Die Krimikolumne. Von Michael Schweizer
13.11.2002. Die Krimikolumne. Heute: Dreitausend Backsteine an die Lehikonens, bitte! In Matti Y. Joensuu Roman "Blinder Neid" muss der finnische Kommissar Harjunpää einen sozialen Kleinkrieg schlichten. Von Michael Schweizer
Matti Y. Joensuus "Blinder Neid" (1993) ist die Geschichte eines sozialen Kleinkriegs. Auf der einen Seite stehen Jari und Sanna Lehikonen. Wohlhabend geboren, machen sie als IT-Experte beziehungsweise in der Modebranche Karriere, um noch reicher zu werden. Jeder nutzt den anderen als Statussymbol. Auf der Gegenseite strampeln sich der Wachmann Dödö und der Zeitungsausträger Anttu ab. Dödö wird seinen miesen Job verlieren, er, seine Freundin Sinikka und die drei Kinder werden keine Wohnung mehr haben. Für sein unerträgliches Leben will er sich an Jari rächen, durch betrügerisches Bestellen: Eines Abends bekommen die Lehikonens fünf Gefriertruhen geliefert, am nächsten Tag dreitausend Backsteine und so weiter. Als der Kampf eskaliert, wirft Kommissar Harjunpää sich vor, nicht genug unternommen zu haben. Das tut er auch in einem anderen Roman Joensuus, "Der einsame Mörder" (1985). Hier geht es um Heiratsschwindel mit Todesfolge. Torsten nimmt seriell einsame Frauen aus. Das gelingt ihm, so die bittere Pointe, weil er auf seine zynische Art sensibel und einfühlsam ist, sich ungewöhnlich gut in andere hineinversetzen kann.

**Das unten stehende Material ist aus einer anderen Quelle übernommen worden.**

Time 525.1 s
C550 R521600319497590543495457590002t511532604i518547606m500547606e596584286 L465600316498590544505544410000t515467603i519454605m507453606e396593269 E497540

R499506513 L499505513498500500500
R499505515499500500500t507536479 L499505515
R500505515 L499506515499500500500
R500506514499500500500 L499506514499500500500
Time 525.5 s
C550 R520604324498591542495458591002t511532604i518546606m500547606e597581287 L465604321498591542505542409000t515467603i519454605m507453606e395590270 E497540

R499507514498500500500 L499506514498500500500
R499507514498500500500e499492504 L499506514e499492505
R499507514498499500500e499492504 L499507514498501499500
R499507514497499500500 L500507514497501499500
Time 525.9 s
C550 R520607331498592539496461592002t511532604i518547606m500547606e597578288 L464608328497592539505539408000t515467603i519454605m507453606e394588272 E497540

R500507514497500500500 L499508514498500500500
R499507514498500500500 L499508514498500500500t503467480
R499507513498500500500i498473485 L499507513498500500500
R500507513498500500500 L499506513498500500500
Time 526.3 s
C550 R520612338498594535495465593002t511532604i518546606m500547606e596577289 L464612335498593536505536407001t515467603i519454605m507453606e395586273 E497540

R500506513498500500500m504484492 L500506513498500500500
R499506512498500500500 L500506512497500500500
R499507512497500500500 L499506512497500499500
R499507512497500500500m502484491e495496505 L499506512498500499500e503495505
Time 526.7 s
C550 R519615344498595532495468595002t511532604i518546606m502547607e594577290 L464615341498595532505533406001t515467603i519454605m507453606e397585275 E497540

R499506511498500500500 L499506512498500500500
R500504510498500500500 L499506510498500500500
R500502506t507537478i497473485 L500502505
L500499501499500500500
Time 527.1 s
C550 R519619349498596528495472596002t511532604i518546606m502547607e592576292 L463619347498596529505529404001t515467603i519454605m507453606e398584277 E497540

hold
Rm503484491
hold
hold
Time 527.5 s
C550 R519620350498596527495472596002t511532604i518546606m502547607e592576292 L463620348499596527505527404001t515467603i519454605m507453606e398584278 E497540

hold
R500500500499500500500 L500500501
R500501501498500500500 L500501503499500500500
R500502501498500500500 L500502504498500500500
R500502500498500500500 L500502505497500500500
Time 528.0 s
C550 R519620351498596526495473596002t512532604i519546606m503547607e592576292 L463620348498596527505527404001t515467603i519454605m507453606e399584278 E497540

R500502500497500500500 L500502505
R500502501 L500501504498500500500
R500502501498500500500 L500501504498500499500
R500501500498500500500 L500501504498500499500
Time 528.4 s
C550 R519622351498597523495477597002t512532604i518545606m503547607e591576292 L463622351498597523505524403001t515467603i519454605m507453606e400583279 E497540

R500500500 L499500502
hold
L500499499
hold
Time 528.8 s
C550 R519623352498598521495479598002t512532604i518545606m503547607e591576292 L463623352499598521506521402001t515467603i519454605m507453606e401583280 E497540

Als typischer Vertreter des skandinavischen Krimis versucht Joensuu, Gewalt und Delinquenz aus einer sehr kritisch gezeichneten Gesellschaft zu erklären. Vom britischen Landhaus-Detektivroman, dessen wichtigste Frage lautet: Wer war's, ist der Finne weit entfernt. Bei ihm weiß der Leser schnell, wer's war, und spannend ist allein, ob ihm die Polizei rechtzeitig draufkommt. Den Autor interessiert, warum Menschen Verbrechen verüben, mit denen sie in der Regel ihre Lage noch verschlechtern. Antworten: weil es ihnen schon vorher schlecht geht; weil es immer schwieriger wird, sich auf menschenwürdige Art zu ernähren, und immer einfacher, auch mit regulärer Arbeit arm zu sein; weil die Leute sich unter diesem Druck als Waren behandeln. Die Probleme reichen weit in die Mittelschicht hinein. Harjunpääs Tochter wird in der Schule ausgelacht, weil sie eine selbst genähte Hose trägt. Seine Kollegin Onerva kann das Fahrrad nicht bezahlen, das ihr Sohn heimlich gekauft hat. Joensuus Romane sind traurige Studien darüber, wie wichtig das Geld ist.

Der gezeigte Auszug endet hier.